Reality Shows in Type

Reality Shows in Type for newspapers

The needed newspaper revolution could learn from one on TV: Faltering ratings were boosted, temporarily at least, with the surge in reality TV. Basically, such shows were (a) cheap to produce, and (b) based on providing contrived vicarious thrills. How do real people behave? In a way, isn’t that one reason we read newspapers? To find out about ourselves? So why not (remember we’re talking the life or death of a business, a medium here) brainstorm ways to find out some of those answers using real people? Create a serial that runs every day, hooking readers to find out what comes next …

Help for the Helpless. Go to a halfway house or hospital and find people in need of a little support, a hand up. Tell their stories. Arrange sessions with experts. Chart progress. Appeal for help finding the people a job.

The Biggest Loser. There’s no reason a weight-loss group / contest can’t be a continuing saga.

Read Dating. Why not chronicle attempts by singles to meet a mate? Follow the tales of a small group as they try this service, these ads, this author’s advice, that online service.

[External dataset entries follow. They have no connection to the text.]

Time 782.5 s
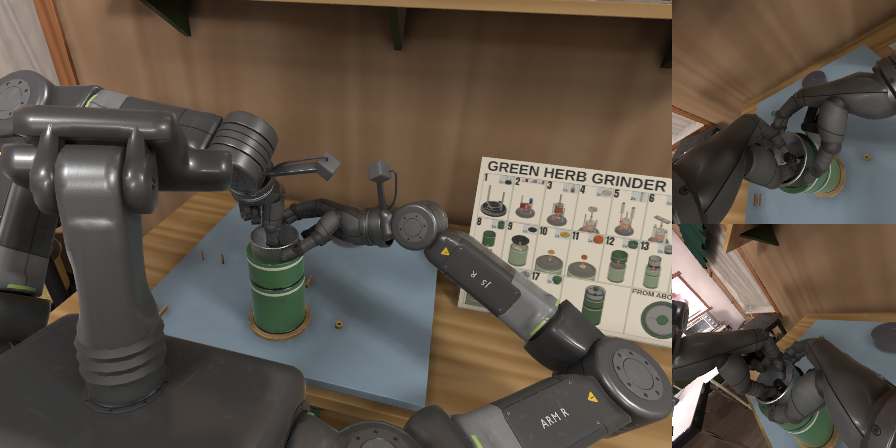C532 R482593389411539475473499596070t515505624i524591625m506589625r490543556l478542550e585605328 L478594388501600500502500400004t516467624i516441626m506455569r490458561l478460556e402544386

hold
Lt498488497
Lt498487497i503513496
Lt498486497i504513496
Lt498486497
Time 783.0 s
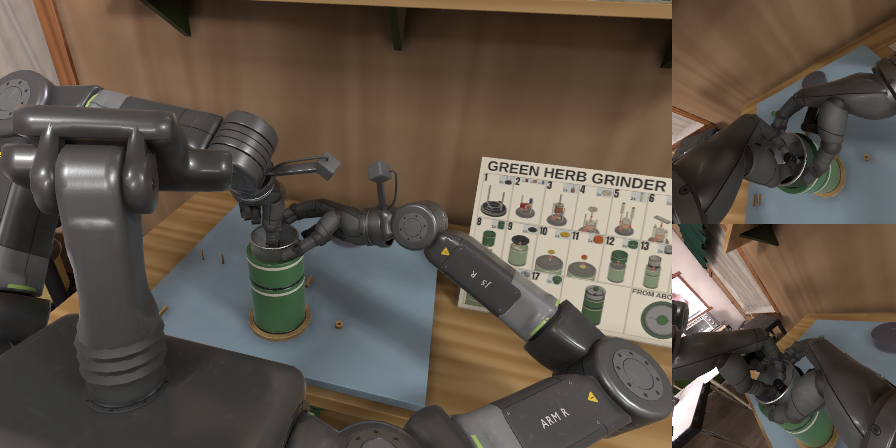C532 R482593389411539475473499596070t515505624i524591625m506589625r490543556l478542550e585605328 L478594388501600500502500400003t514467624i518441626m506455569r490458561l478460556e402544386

The Apprentice. Again, why not a print version? A local business personality gets publicity in exchange for conducting an in-print talent search. With A-to-Z tips on finding jobs. Maybe run this in your Help Wanted section, to attract more attention to those ads.

Columnist for President. Sure, put your most lovable grassroots-stained wretch on the ballot. Then let him conduct the campaign in print. Offer equal time, of course, to the real candidates. Stupid? Subversive of the election process? Hey, maybe it would actually get people to pay attention to politics and even vote.

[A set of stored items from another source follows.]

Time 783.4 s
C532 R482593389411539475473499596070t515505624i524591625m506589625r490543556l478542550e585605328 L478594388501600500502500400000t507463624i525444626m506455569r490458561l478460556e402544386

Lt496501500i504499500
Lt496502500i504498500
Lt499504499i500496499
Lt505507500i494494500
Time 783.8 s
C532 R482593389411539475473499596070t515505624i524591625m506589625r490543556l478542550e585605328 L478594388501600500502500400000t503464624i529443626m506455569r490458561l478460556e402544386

This is just a sample of the possibilities. In small towns where the local news is yawn-inducing and the national news has already been coopted by TV and CNN.com, sure could bring a little fun and life back to pulp.

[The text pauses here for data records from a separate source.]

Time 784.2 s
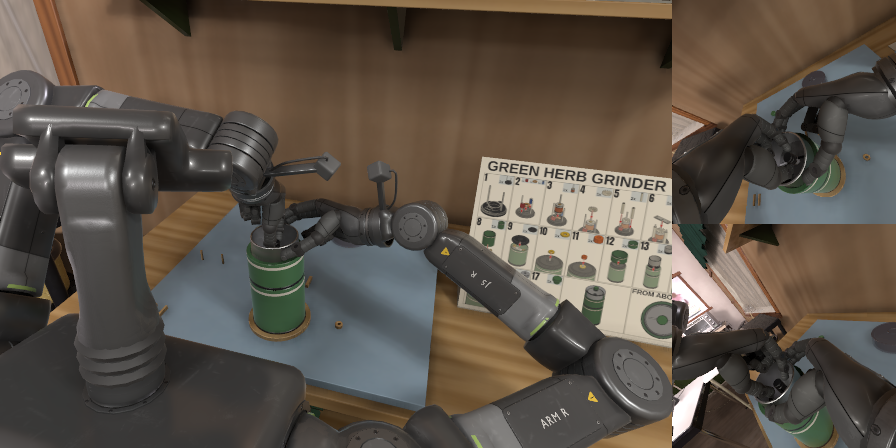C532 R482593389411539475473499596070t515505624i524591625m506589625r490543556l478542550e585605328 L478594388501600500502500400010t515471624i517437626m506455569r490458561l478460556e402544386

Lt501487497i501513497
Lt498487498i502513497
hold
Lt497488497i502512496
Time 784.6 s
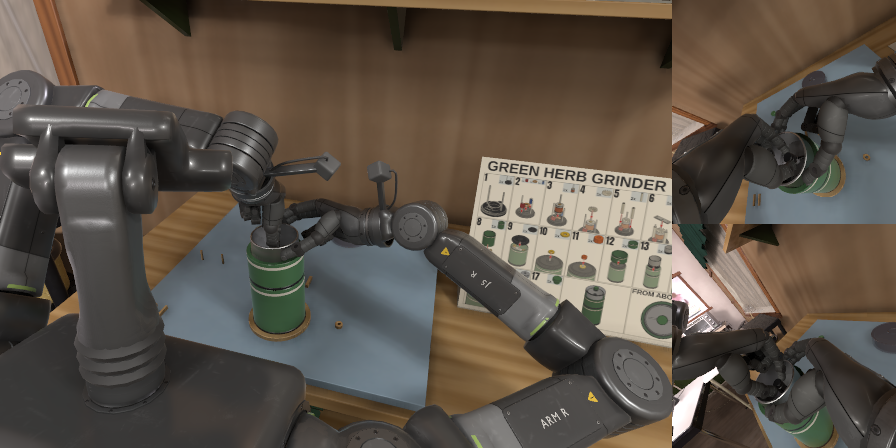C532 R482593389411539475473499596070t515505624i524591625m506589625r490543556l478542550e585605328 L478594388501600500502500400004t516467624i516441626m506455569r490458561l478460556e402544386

Maybe coordinate this with a local TV news or radio talk show, boosting both parties on the Buzz Meter.

See what happens when you suspend focus on “news” and instead just think about what else can go on “paper”?

A Gossip Column About Our Fictional Celebrities

Gossip columns are popular, and so are TV series. Doesn’t it seem sometimes that people are almost as interested in TV characters as they are in real people? Aha! Do a newspaper column called “Character References” that’s “gossip” about what happened last night on TV. Write it up in chatty mock-shock-schlocky style. Boldface the unreal names. Only the wildest, wickedest, newsiest fictional events make the cut. Could broaden it to include famous characters from books and movies, too.